Меня привлекает сегодня вид лестниц. Уже с утра и много раз потом я радовался видимому из моего окна треугольному вырезу каменных перил лестницы, ведущей справа вниз от моста Чехбрюке к набережной. Очень отлогая, словно лишь мимолетное обозначение. А теперь я вижу через реку на склоне стремянку, ведущую к воде. Она там с давних пор, но лишь осенью и зимой, когда лежащая перед ней школа плавания свертывается, она открывается взору, лежащая в темной траве под коричневыми деревьями, в игре перспективы.
Лёви: четыре друга детства стали в старости учеными-талмудистами. Но каждому выпала своя судьба. Один сошел с ума, другой умер, рабби Элиезер в сорок лет стал вольнодумцем, и только старший из них, Акиба, который только в сорок лет начал учиться, постиг полное познание. Учеником Элиезера был рабби Меир, набожный человек, чья набожность была столь велика, что ему не повредили уроки вольнодумца. Он ел, как он говорил, ядра орехов, скорлупу выбрасывал. Однажды в субботу Элиезер предпринял прогулку верхом на лошади, рабби Меир следовал за ним пешком, с Талмудом в руках, правда, только две тысячи шагов, ибо больше в субботу не дозволяется. И во время прогулки состоялся символический диалог. «Вернись обратно к своему народу», – сказал рабби Меир. Рабби Элиезер отказался, прибегнув к какой-то игре слов.

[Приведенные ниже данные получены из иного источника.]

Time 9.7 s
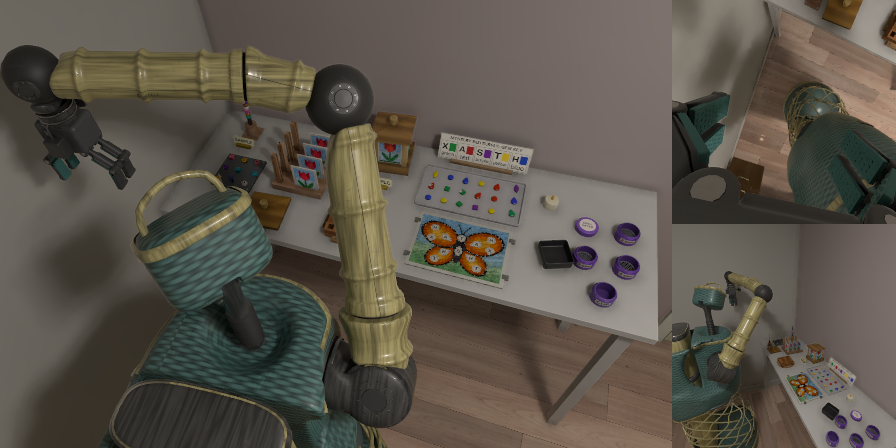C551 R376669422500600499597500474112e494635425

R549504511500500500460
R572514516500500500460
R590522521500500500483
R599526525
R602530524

30 октября. Стоит мне почувствовать свой желудок здоровым, как у меня сразу возникают желания отдаться представлениям о страшно рискованных блюдах. Удовлетворяю я это желание главным образом перед колбасными лавками. Если я вижу колбасу, на этикетке обозначенную как твердая домашняя, я мысленно вгрызаюсь в нее всеми зубами и быстро, безостановочно и решительно глотаю, как машина. Отчаяние, порождаемое этим, пусть даже мысленным, действием, только усиливает мою торопливость. Длинные реберные хрящи я, не откусывая, заталкиваю в рот и потом вытягиваю их снизу, прорывая желудок и кишки. Грязные бакалейные лавки я выедаю подчистую. Набиваю себя селедкой, огурцами и всякими скверными старыми острыми блюдами. Леденцы в меня сыпятся из всех жестянок, как град. Я наслаждаюсь при этом не только своим здоровым состоянием, но и страданием, которое не причиняет боли и скоро пройдет.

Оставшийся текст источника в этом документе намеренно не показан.